Methods: RA patients enrolled in the OBRI initiating their TOFA within 30 days prior to or any time after enrolment between 1st June 2014 (TOFA approval date in Canada) and 31st Dec 2017 were included. Patients were excluded if they had ≤ 2 visits and ≤ 6 months’ follow-up. Time to discontinuation due to (1) any reason, (2) lack/loss of response, and 3) adverse events (AEs) were assessed using Kaplan-Meier survival to compare patients 1) with and without MTX use; 2) with or without prior biologic use at initiation of TOFA was assessed using Kaplan-Meier survival analysis. Cox proportional hazards regression model was also used to assess TOFA discontinuation adjusting for propensity score to balance the two treatment groups.
Results: Among the 131 patients, 70 (53.4%) received TOFA without MTX and 61 (46.6%) TOFA with MTX. Mean (SD) age and disease duration were 60.2 (9.8) years and 13.7 (9.3) years, respectively. The majority were females (89.3%) and most had prior biologic use history (74.0%). Discontinuation was reported in 44 (33.6%) of all TOFA patients with a median survival of 31.3 months. Overall retention of TOFA at 6, 12 and 24 months was 80.5%, 63.1% and 53.5% respectively. These findings are very similar to the results reported from the RHUMADATA registry at ACR 2018.1 Fifteen (34.0%) patients stopped their TOFA due to non-response/loss of response, 22 (50.0%) due to adverse events, and 7 (16%) due to other reasons. Discontinuation due to any reason was borderline significantly lower in the “TOFA with MTX” group compared with “TOFA without MTX” group. There was no significant difference in TOFA discontinuation between the two groups of patients with and without prior biologic use (Logrank p=0.77).

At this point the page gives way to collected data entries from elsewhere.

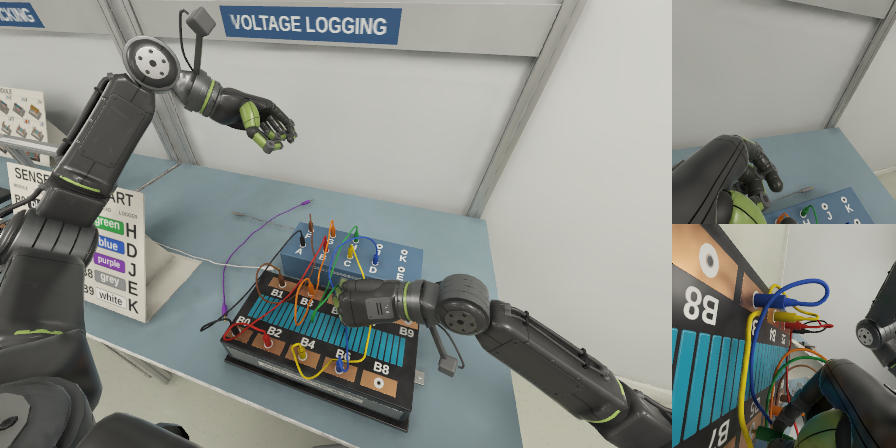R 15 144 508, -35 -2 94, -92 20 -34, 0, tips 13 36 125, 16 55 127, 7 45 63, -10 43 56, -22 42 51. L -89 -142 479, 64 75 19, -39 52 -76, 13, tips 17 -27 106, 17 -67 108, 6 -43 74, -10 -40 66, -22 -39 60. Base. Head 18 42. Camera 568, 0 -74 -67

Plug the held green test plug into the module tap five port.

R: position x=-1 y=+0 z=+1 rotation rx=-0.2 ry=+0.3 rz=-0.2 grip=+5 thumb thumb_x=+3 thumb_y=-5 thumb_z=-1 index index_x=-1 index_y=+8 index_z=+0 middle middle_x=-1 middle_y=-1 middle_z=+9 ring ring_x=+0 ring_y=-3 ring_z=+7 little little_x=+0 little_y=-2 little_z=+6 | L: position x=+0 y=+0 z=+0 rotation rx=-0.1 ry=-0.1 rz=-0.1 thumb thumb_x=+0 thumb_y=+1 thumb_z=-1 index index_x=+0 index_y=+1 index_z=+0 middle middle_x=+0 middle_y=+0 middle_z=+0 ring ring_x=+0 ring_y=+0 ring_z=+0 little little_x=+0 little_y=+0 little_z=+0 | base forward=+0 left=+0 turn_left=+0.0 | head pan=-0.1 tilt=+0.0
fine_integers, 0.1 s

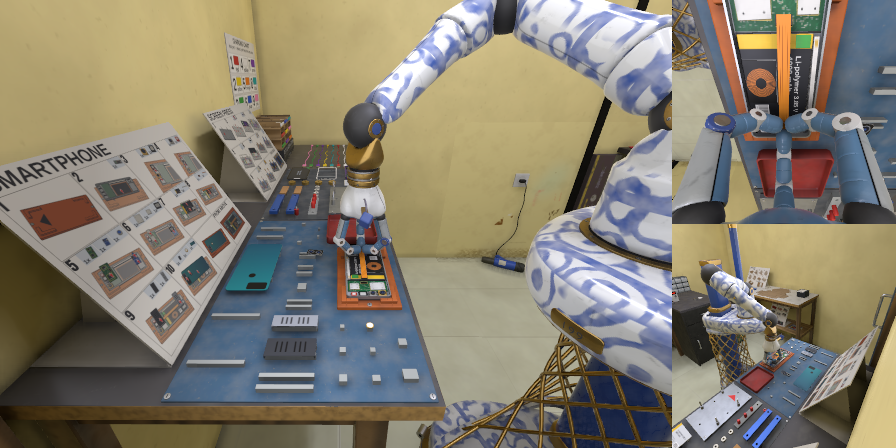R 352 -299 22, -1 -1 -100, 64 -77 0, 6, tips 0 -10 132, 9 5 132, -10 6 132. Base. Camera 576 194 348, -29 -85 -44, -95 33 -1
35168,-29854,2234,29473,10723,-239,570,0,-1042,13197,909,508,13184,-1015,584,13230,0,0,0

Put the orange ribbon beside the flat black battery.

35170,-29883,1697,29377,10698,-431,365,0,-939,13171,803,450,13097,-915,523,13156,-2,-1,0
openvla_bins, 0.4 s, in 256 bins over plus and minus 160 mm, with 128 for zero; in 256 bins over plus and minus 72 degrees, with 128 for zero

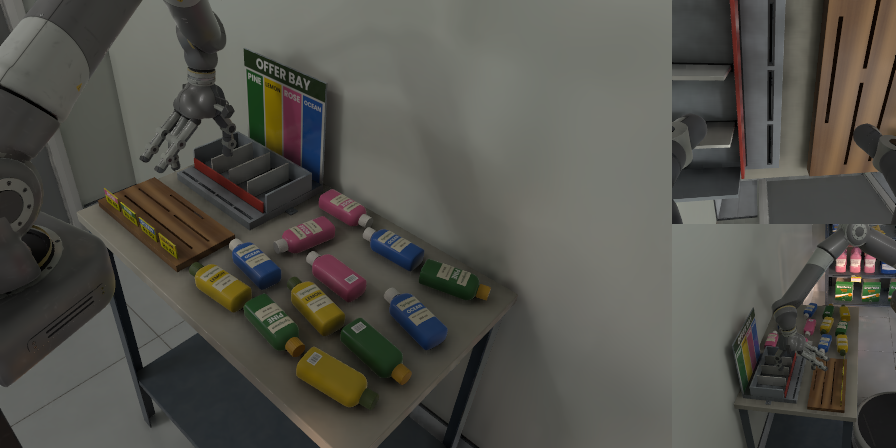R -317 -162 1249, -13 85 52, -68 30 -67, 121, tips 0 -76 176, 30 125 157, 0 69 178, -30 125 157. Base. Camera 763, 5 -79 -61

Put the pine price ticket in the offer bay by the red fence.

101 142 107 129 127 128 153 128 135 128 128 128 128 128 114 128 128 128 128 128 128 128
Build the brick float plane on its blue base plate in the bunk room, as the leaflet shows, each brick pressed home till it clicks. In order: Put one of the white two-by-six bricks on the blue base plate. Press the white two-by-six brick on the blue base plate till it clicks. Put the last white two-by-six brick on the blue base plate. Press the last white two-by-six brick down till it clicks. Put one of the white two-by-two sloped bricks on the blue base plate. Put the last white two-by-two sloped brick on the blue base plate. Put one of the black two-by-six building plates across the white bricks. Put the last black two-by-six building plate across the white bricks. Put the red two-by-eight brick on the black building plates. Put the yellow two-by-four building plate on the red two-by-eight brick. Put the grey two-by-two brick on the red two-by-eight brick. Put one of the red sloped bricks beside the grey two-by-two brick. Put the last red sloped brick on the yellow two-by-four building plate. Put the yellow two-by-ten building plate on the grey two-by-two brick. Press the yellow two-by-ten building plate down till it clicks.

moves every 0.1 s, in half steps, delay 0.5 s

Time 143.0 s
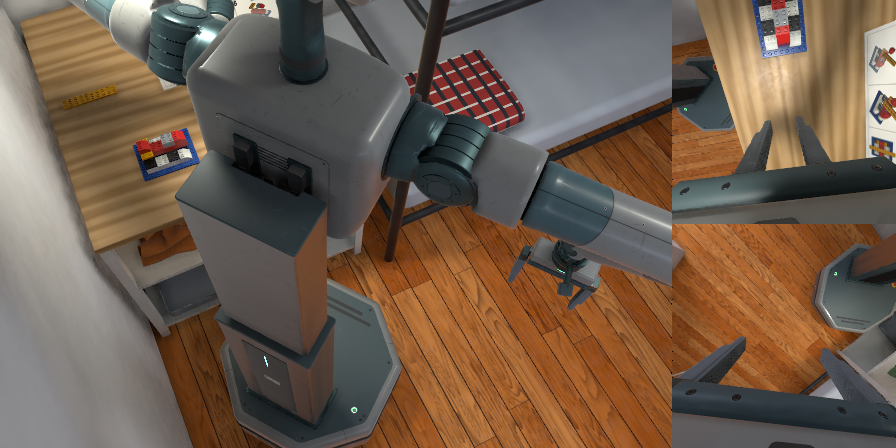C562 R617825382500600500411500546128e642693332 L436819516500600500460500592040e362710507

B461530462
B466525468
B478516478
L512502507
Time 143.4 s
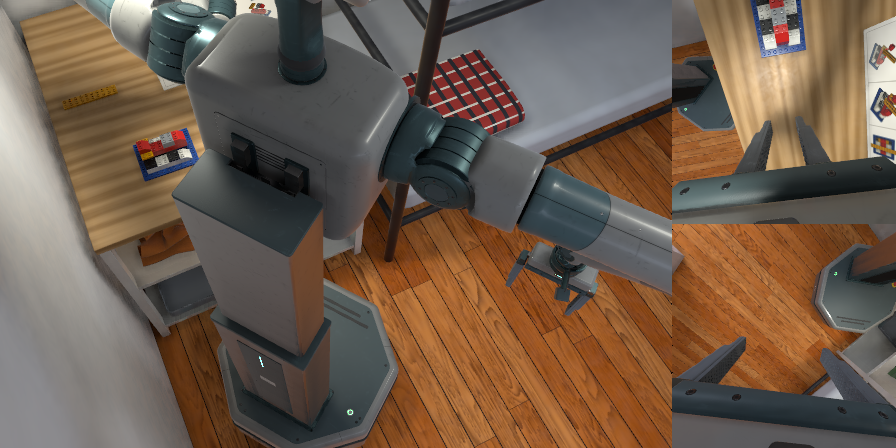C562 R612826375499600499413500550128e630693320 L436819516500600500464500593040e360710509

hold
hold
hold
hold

Conclusion: We found that half of the RA patients remained on TOFA 31 months after initiation. TOFA retention is similar between patients with and without MTX group specifically for lack/loss of response or adverse events reasons. However, the interpretation of results is limited because of small sample size. Merging data with other RA registries in Canada is proposed to increase study power and to provide more robust results.
- Choquette D, Bessette L, Brown J, Haraoui B, Massicotte F, Pelletier JP, Raynauld JP, Rémillard MA, Sauvageau D, Turcotte A, Villeneuve É, Coupal L. Tofacitinib Show Similar Retention When Used with and without Methotrexate. Analysis from the Rhumadata® Clinical Database and Registry [abstract].Arthritis Rheumatol. 2018; 70 (suppl 10).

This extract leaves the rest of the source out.